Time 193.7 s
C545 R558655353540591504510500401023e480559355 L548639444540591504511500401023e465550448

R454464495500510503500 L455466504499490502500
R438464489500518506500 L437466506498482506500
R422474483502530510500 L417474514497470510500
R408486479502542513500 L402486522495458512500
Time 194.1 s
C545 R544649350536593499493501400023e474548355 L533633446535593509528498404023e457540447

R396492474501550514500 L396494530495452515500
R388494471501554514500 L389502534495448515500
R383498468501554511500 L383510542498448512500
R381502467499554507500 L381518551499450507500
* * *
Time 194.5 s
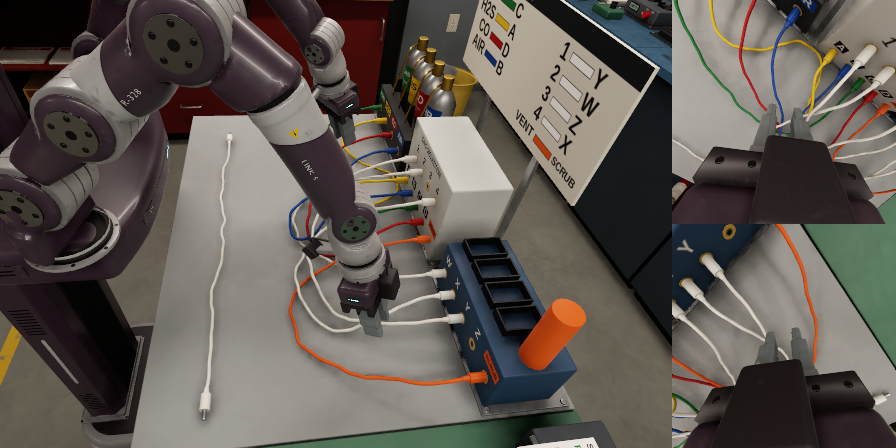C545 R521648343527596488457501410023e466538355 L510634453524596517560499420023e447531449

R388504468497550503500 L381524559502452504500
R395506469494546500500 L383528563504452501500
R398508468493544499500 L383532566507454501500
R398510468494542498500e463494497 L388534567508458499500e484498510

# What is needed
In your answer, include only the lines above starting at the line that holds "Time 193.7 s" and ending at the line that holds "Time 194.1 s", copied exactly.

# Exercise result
Time 193.7 s
C545 R558655353540591504510500401023e480559355 L548639444540591504511500401023e465550448

R454464495500510503500 L455466504499490502500
R438464489500518506500 L437466506498482506500
R422474483502530510500 L417474514497470510500
R408486479502542513500 L402486522495458512500
Time 194.1 s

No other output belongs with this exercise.